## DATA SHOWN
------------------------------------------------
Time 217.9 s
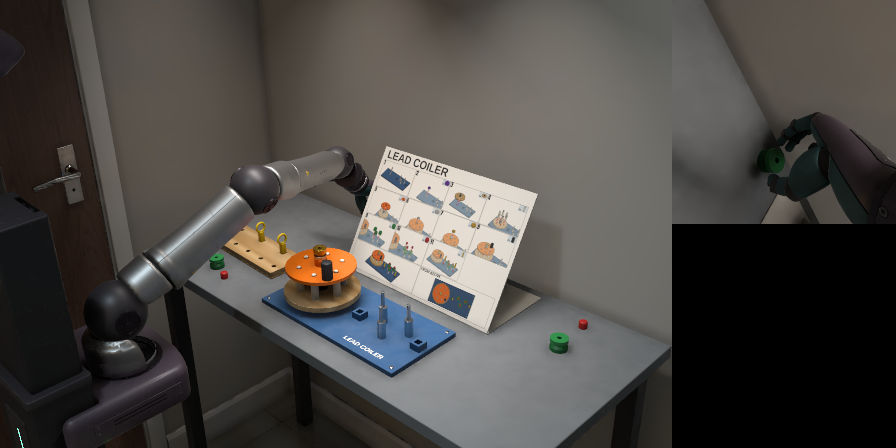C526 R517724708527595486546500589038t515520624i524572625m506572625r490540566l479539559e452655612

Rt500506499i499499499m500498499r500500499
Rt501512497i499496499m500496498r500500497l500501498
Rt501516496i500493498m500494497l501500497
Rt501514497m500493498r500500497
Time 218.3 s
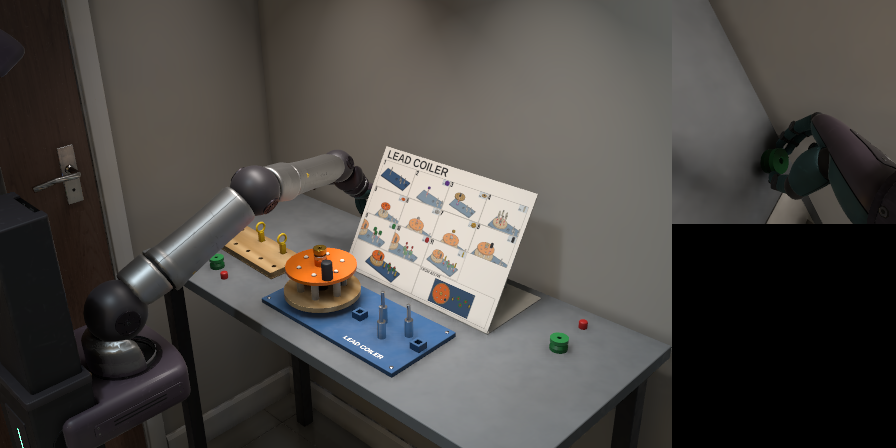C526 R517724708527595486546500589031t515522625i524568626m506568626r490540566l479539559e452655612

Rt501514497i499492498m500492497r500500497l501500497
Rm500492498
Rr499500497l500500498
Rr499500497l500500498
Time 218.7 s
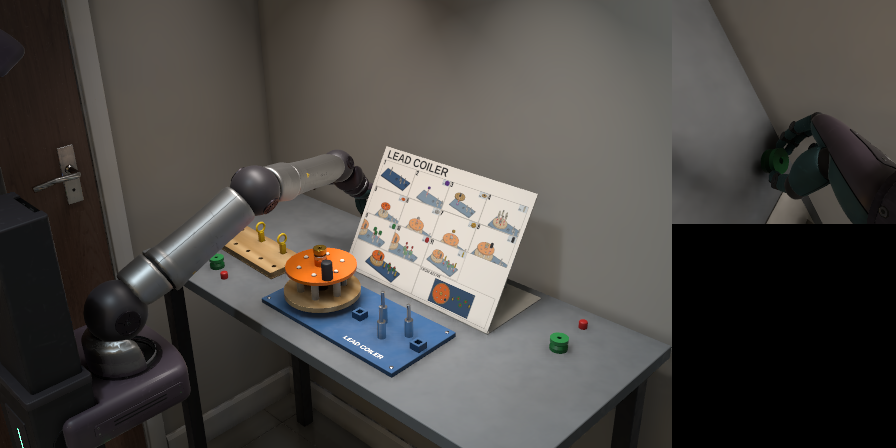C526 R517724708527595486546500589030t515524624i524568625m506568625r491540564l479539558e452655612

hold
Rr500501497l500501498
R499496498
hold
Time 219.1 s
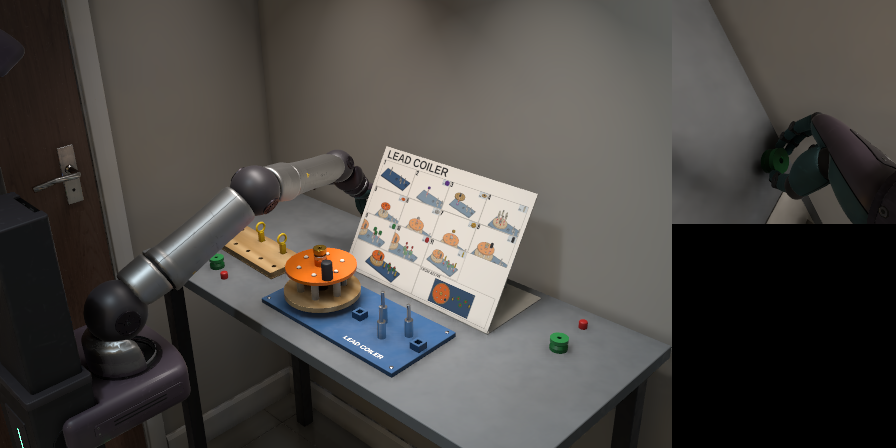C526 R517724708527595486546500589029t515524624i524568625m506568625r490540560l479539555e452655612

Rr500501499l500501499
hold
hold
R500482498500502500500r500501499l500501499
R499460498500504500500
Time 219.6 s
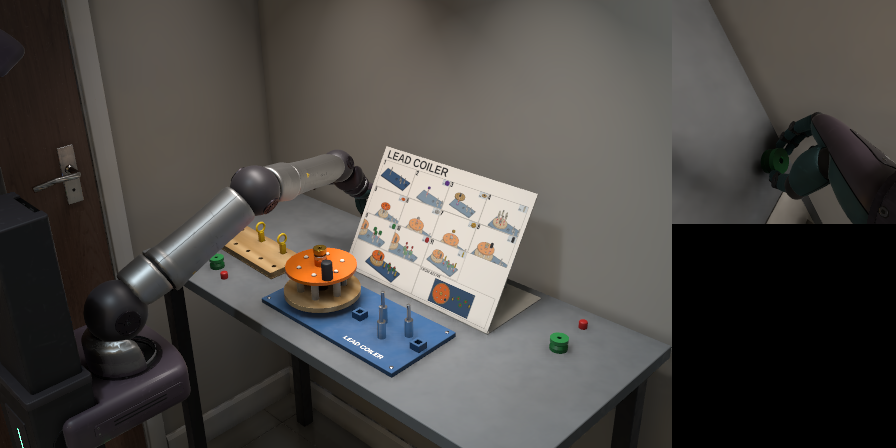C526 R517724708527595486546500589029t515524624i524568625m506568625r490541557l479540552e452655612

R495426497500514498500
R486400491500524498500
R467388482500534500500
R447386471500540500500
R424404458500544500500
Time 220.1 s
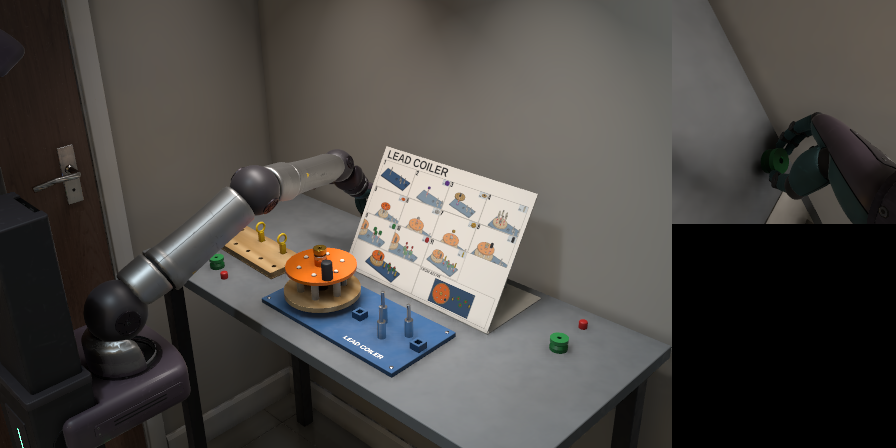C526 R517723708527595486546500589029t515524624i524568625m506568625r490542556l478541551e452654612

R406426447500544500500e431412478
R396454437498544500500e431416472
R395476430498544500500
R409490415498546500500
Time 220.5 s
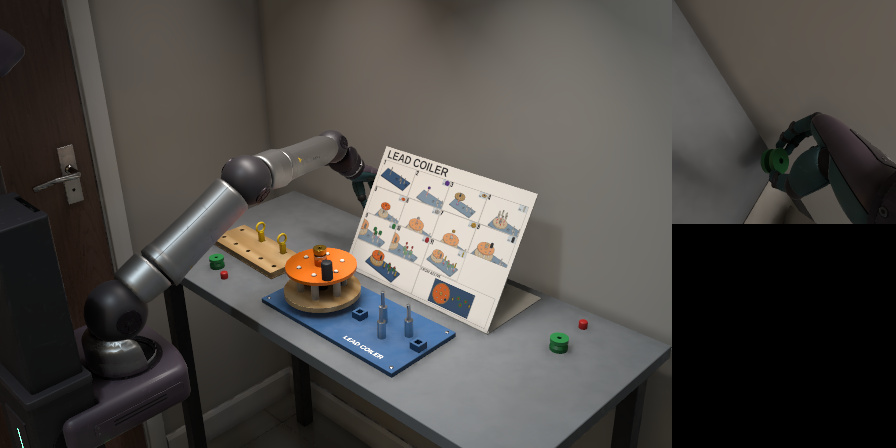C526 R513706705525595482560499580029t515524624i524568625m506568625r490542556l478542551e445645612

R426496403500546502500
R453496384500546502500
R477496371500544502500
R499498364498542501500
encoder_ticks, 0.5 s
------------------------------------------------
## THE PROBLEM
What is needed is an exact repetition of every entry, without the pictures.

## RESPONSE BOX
Time 217.9 s
C526 R517724708527595486546500589038t515520624i524572625m506572625r490540566l479539559e452655612

Rt500506499i499499499m500498499r500500499
Rt501512497i499496499m500496498r500500497l500501498
Rt501516496i500493498m500494497l501500497
Rt501514497m500493498r500500497
Time 218.3 s
C526 R517724708527595486546500589031t515522625i524568626m506568626r490540566l479539559e452655612

Rt501514497i499492498m500492497r500500497l501500497
Rm500492498
Rr499500497l500500498
Rr499500497l500500498
Time 218.7 s
C526 R517724708527595486546500589030t515524624i524568625m506568625r491540564l479539558e452655612

hold
Rr500501497l500501498
R499496498
hold
Time 219.1 s
C526 R517724708527595486546500589029t515524624i524568625m506568625r490540560l479539555e452655612

Rr500501499l500501499
hold
hold
R500482498500502500500r500501499l500501499
R499460498500504500500
Time 219.6 s
C526 R517724708527595486546500589029t515524624i524568625m506568625r490541557l479540552e452655612

R495426497500514498500
R486400491500524498500
R467388482500534500500
R447386471500540500500
R424404458500544500500
Time 220.1 s
C526 R517723708527595486546500589029t515524624i524568625m506568625r490542556l478541551e452654612

R406426447500544500500e431412478
R396454437498544500500e431416472
R395476430498544500500
R409490415498546500500
Time 220.5 s
C526 R513706705525595482560499580029t515524624i524568625m506568625r490542556l478542551e445645612

R426496403500546502500
R453496384500546502500
R477496371500544502500
R499498364498542501500
encoder_ticks, 0.5 s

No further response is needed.